Because BWXT inspects every feature on every part, this takes a lot of time. Inspection personnel must be trained in snap gages, notch watches, dial bores, Zeiss CMMs and other gages that are six- or eight-feet long — and even then, the equipment can’t handle every part. For extremely long parts (or for setting long boring bars), the shop must touch off a known surface and use machine coordinates to measure dimensions.

BWXT is gradually proving out the in-machine probing on the WFL machines, testing its reproducibility and repeatability for as many measurements as possible. Some measurements, like surface finish, currently take place outside the machine due to the nature of the previous operation — in this case, the presence of coolant could ruin the indicators.

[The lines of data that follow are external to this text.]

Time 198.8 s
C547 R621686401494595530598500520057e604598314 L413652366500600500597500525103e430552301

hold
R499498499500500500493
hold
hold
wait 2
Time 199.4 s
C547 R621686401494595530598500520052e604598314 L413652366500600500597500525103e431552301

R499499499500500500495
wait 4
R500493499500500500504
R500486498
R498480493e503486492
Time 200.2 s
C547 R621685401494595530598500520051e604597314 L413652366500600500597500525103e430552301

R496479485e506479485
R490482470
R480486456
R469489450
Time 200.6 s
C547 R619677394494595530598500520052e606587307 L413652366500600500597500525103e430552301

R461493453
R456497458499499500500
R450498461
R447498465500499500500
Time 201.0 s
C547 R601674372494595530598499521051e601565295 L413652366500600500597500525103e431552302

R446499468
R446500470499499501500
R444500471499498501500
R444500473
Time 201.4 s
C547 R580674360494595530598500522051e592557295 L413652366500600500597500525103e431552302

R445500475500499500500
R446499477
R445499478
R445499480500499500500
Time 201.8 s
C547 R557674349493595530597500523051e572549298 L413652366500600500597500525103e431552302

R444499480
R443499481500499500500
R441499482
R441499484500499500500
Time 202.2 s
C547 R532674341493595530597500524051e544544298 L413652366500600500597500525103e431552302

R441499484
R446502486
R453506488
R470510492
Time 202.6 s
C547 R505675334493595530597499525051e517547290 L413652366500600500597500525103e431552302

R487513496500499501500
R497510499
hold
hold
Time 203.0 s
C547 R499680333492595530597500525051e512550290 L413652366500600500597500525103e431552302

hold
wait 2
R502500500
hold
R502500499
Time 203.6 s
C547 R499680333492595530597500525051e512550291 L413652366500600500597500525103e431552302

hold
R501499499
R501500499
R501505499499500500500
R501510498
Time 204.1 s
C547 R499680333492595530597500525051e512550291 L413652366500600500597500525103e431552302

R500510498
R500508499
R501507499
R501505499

An important point of note is that many Industry 4.0 ideas are incompatible with BWXT’s needs. Strict security protocols stymie most web-based software, making other kinds of process improvement more valuable.

Demand for BWXT’s products has only increased since 2014, and the Euclid facility has even expanded 25% within the last four years to keep up with demand. Improvements to process efficiency are necessary to meet deadlines, even in a shop where those deadlines can be years away. Improvements to process efficiency that give users warnings about potential crashes or scrap are more valuable still.

Improvements that do both, while meeting increasingly stringent Department of Defense cybersecurity requirements? For BWXT: well worth the risk.